Researchers sought to determine whether serotonin activity was associated with indicators that they viewed as predictors of future behavioral problems, including harsh or adverse child-rearing practices, antisocial family conditions, aggression among parents or siblings, and increasing levels of aggressive behavior in the children themselves.

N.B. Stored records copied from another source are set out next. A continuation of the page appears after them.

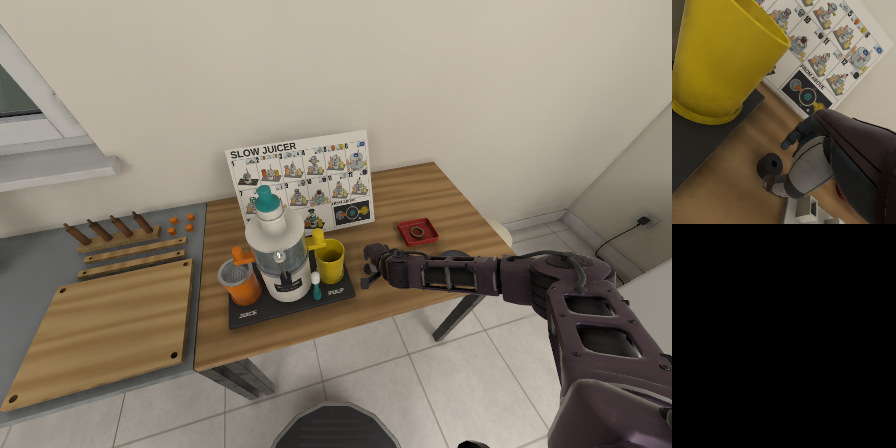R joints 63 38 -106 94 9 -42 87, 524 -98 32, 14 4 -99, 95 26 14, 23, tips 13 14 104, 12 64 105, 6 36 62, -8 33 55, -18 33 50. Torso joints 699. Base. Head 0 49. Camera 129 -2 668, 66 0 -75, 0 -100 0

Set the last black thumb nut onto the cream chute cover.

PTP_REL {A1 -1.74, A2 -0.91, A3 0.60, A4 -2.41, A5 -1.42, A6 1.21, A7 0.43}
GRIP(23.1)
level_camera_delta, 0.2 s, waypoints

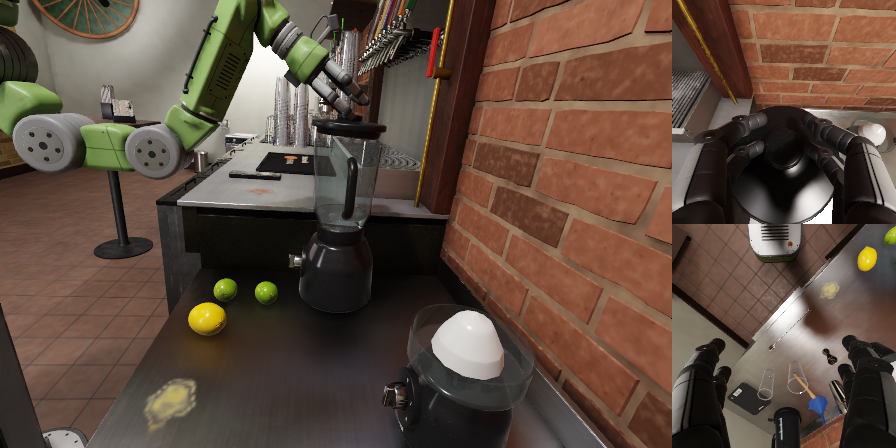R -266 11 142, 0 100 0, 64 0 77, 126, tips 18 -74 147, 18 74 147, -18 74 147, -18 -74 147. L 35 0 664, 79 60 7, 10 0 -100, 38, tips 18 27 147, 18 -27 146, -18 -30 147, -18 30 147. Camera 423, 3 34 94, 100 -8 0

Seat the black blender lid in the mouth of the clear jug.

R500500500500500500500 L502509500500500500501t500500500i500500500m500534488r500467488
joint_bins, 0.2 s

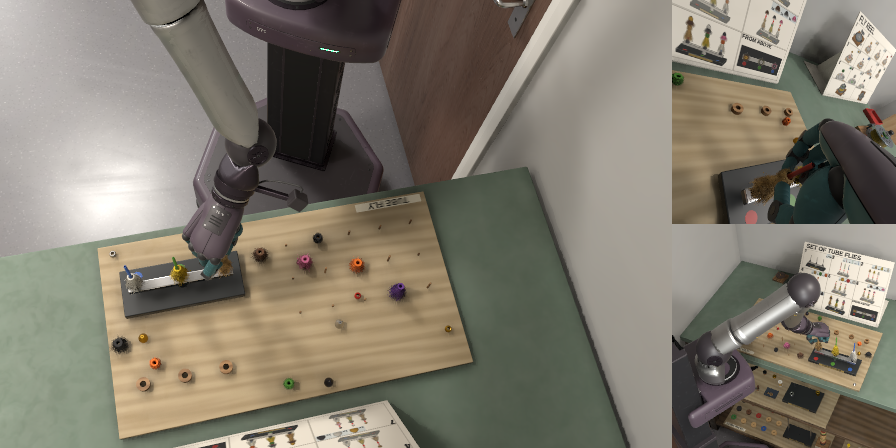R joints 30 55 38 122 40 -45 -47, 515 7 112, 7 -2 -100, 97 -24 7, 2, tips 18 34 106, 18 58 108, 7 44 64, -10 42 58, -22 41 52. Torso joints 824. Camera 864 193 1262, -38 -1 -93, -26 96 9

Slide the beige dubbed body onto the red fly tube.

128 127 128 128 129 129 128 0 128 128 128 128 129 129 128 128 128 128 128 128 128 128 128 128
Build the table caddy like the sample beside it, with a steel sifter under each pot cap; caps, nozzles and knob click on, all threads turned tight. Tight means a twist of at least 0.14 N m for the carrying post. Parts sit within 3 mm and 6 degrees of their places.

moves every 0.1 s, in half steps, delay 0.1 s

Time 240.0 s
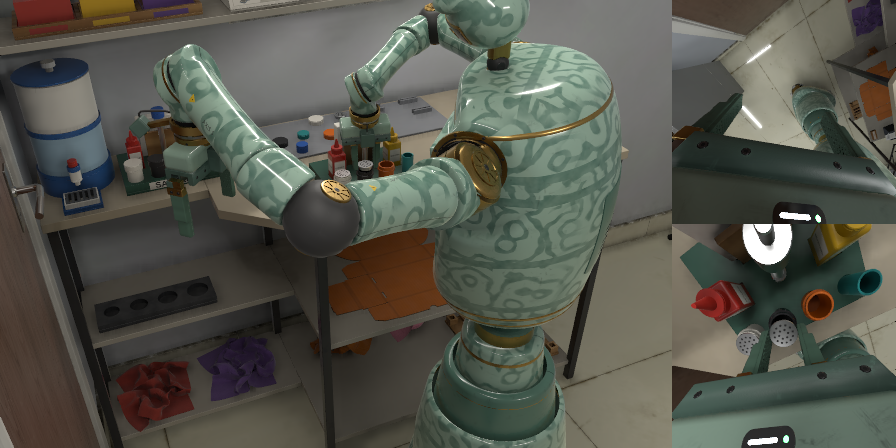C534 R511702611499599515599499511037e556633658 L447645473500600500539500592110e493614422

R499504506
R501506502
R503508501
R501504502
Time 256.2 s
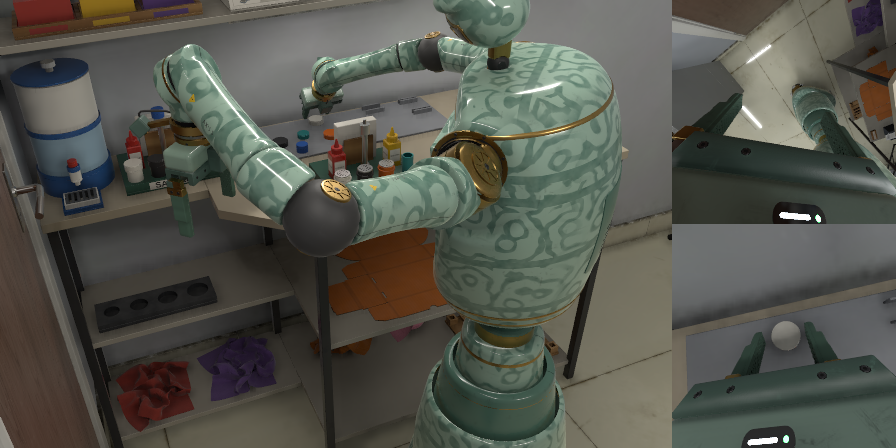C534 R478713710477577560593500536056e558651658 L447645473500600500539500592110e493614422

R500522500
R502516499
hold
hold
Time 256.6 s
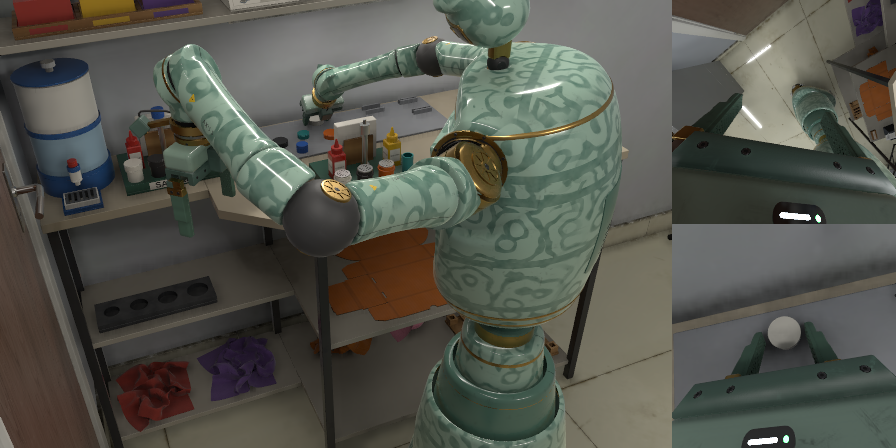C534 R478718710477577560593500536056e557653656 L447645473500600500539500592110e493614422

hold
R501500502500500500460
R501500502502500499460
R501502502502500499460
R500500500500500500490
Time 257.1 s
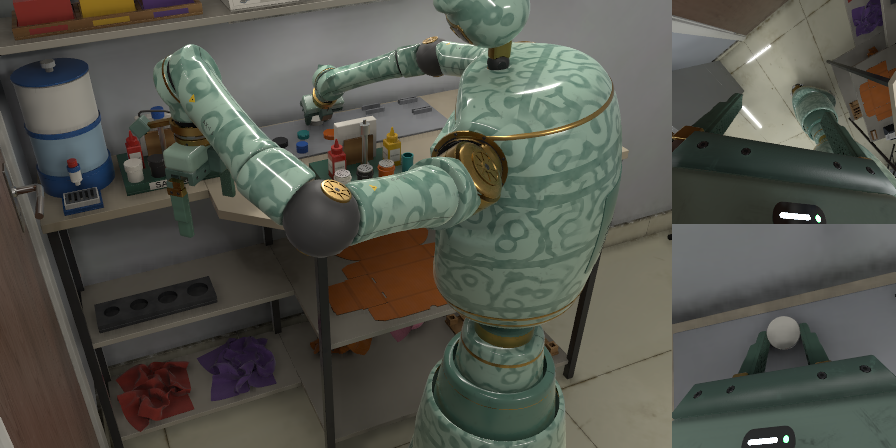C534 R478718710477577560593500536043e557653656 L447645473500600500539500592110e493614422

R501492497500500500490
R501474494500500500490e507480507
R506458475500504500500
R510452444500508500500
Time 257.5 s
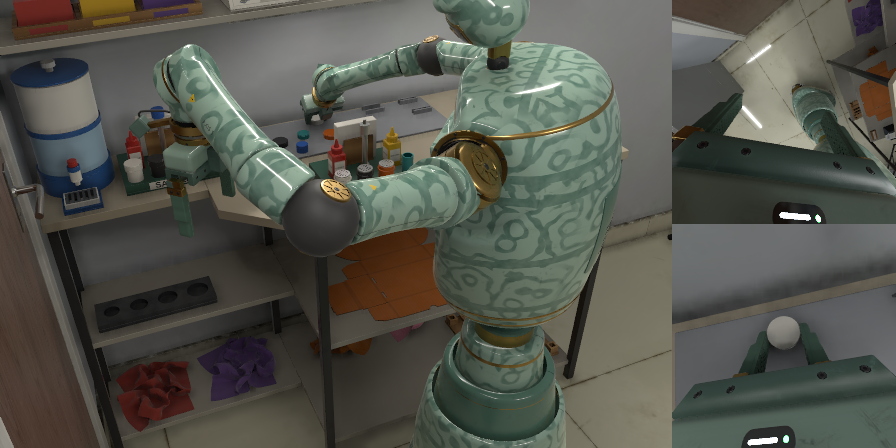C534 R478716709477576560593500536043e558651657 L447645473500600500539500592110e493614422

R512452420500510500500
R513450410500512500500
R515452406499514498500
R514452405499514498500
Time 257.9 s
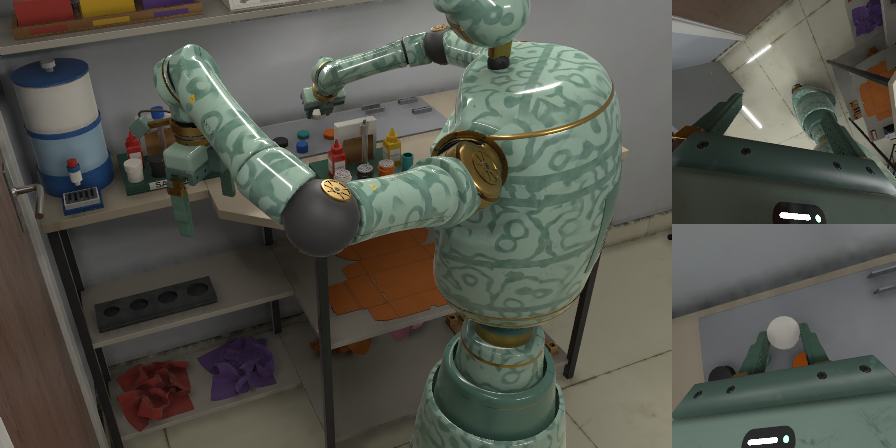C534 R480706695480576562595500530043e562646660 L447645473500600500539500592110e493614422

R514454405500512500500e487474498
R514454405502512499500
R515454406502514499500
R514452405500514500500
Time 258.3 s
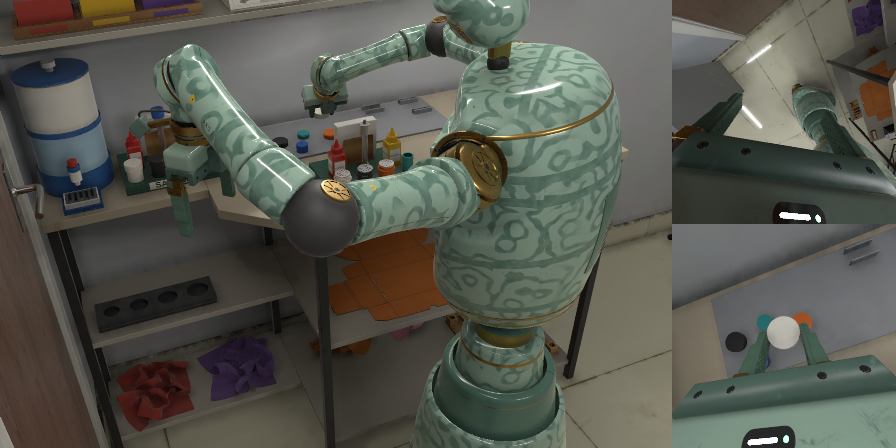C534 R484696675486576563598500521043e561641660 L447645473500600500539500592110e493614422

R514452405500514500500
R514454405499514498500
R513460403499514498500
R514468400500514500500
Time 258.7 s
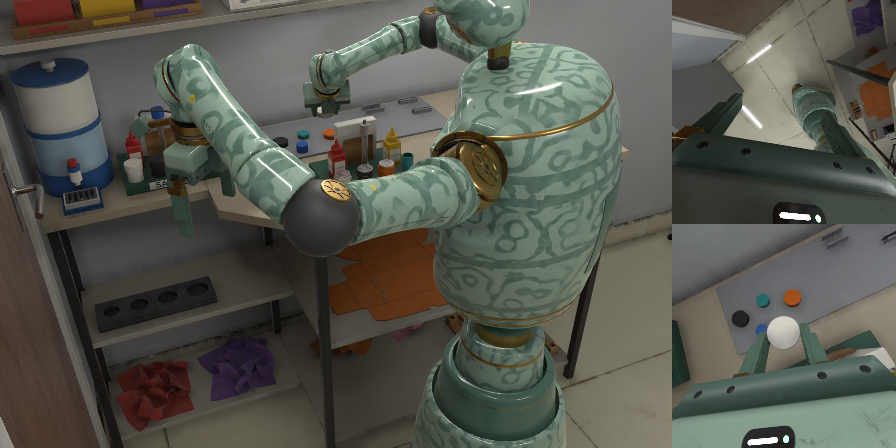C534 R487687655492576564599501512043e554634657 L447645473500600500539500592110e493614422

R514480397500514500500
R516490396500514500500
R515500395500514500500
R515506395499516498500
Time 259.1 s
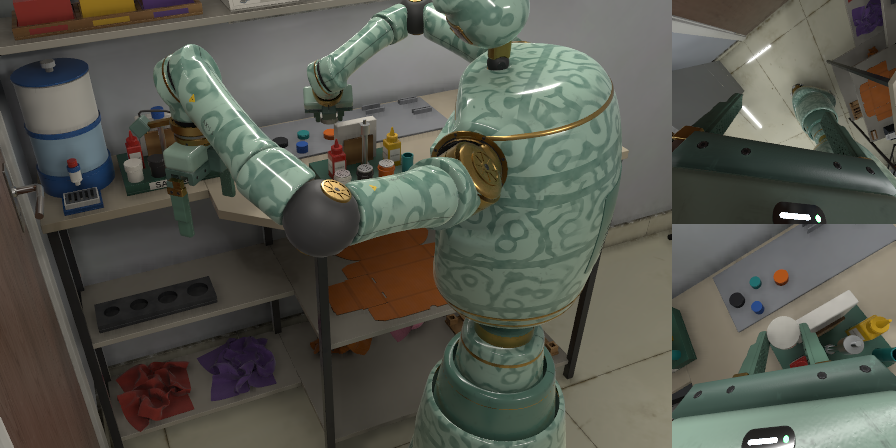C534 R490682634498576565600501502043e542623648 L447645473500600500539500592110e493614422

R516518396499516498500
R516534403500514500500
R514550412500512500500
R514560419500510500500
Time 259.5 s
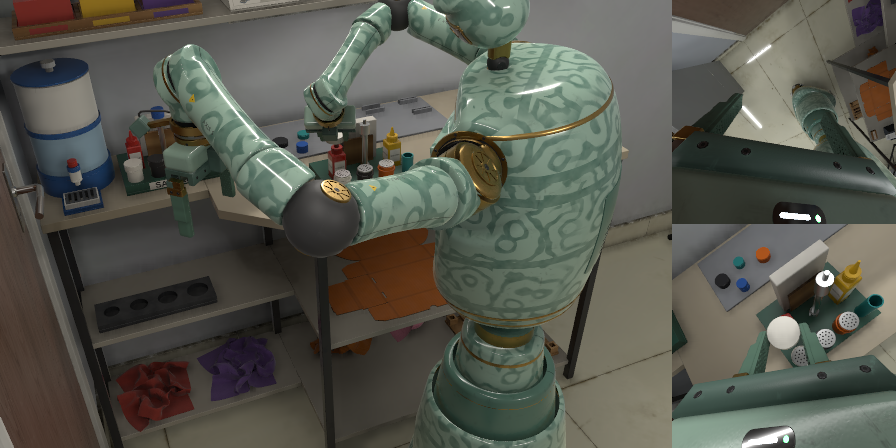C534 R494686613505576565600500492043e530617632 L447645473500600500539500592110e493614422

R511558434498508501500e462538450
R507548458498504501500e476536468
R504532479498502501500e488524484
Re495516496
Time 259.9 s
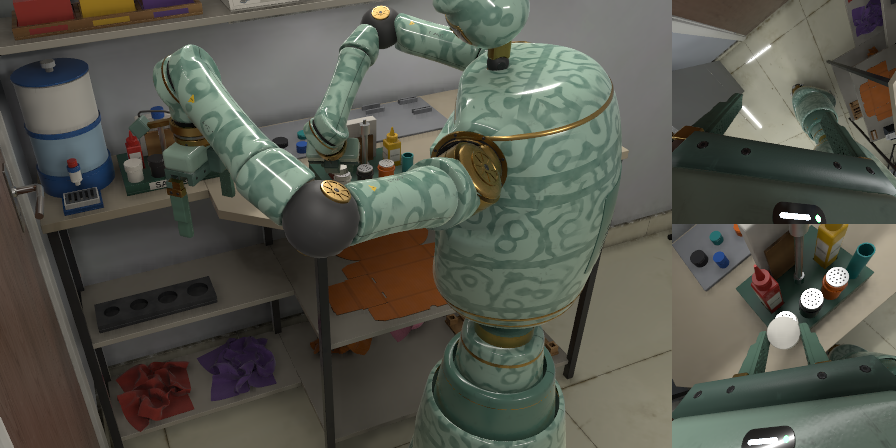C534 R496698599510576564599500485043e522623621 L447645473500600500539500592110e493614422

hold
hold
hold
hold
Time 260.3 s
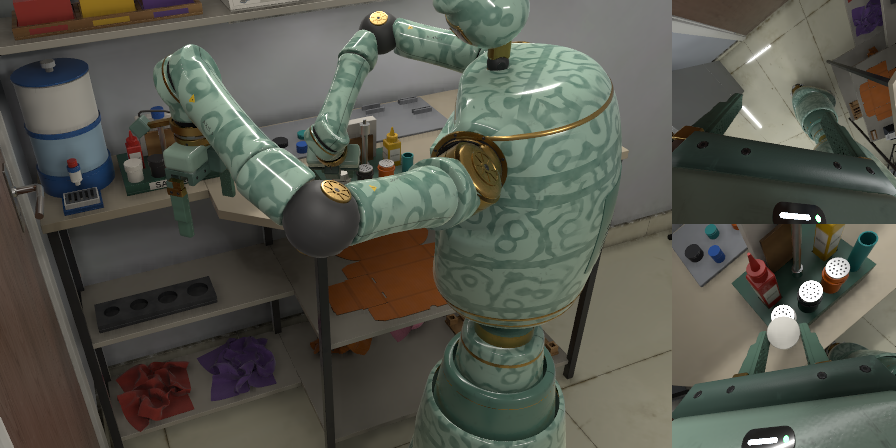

In June 2020, fenfluramine was approved for medical use in the United States with an indication to treat Dravet syndrome.

The effectiveness of fenfluramine for the treatment of seizures associated with Dravet syndrome was demonstrated in two clinical studies in 202 subjects between ages two and eighteen. The studies measured the change from baseline in the frequency of convulsive seizures. In both studies, subjects treated with fenfluramine had significantly greater reductions in the frequency of convulsive seizures during the trials than subjects who received placebo (inactive treatment). These reductions were seen within 3–4 weeks, and remained generally consistent over the 14- to 15-week treatment periods.

The U.S. Food and Drug Administration (FDA) granted the application for fenfluramine priority review and orphan drug designations. The FDA granted approval of Fintepla to Zogenix, Inc.

On 15 October 2020, the Committee for Medicinal Products for Human Use (CHMP) of the European Medicines Agency (EMA) adopted a positive opinion, recommending the granting of a marketing authorization for the medicinal product Fintepla, intended for the treatment of seizures associated with Dravet syndrome. Fenfluramine was approved for medical use in the European Union in December 2020.

==Society and culture==
===Legal status===
====Canada====
Fenfluramine is not a controlled substance in Canada as of 2025.

====United States====
Fenfluramine is a prescription medication in the United States. It was removed from Schedule IV of the Controlled Substances Act in December 2022.

===Recreational use and effects===
Unlike various other amphetamine derivatives, fenfluramine is reported to be dysphoric, "unpleasantly lethargic", and non-addictive at therapeutic doses. However, it has been reported to be used recreationally at high doses ranging between 80 and 400 mg, which have been described as producing euphoria, amphetamine-like effects, sedation, and hallucinogenic effects, along with anxiety, nausea, diarrhea, and sometimes panic attacks, as well as depressive symptoms once the drug had worn off. At very high doses (e.g., 240 mg, or between 200 and 600 mg), fenfluramine induces a psychedelic state resembling that produced by lysergic acid diethylamide (LSD).

Fenfluramine has been found to produce acute effects in humans including decreased arousal, elation, and positive mood, decreased anxiety at lower doses and increased anxiety at higher doses, drug disliking, confusion, reduced psychomotor performance, reduced impulsivity, and decreased aggression. Whereas fenfluramine alone decreases positive mood and phentermine alone increases positive mood similarly to amphetamine, the combination of fenfluramine and phentermine results in a neutral impact on mood. Similarly fenfluramine diminishes the subjective effects of phentermine and amphetamine. In contrast to other serotonin releasers like MDMA and mephedrone, fenfluramine does not produce euphoria. The differing effects with fenfluramine may be attributable to its lack of concomitant dopamine release and its potent serotonin 5-HT_{2C} receptor agonism via its metabolite norfenfluramine.

==Research==
===Social deficits===
Fenfluramine has been reported to improve social deficits in children with autism. In addition, it has been found to produce prosocial behavior similarly to the entactogen MDMA in animals. However, fenfluramine has shown limited effectiveness in treating the symptoms of autism generally. Moreover, the cardiovascular toxicity and neurotoxicity of fenfluramine make it unsuitable for clinical use in the treatment of social deficits.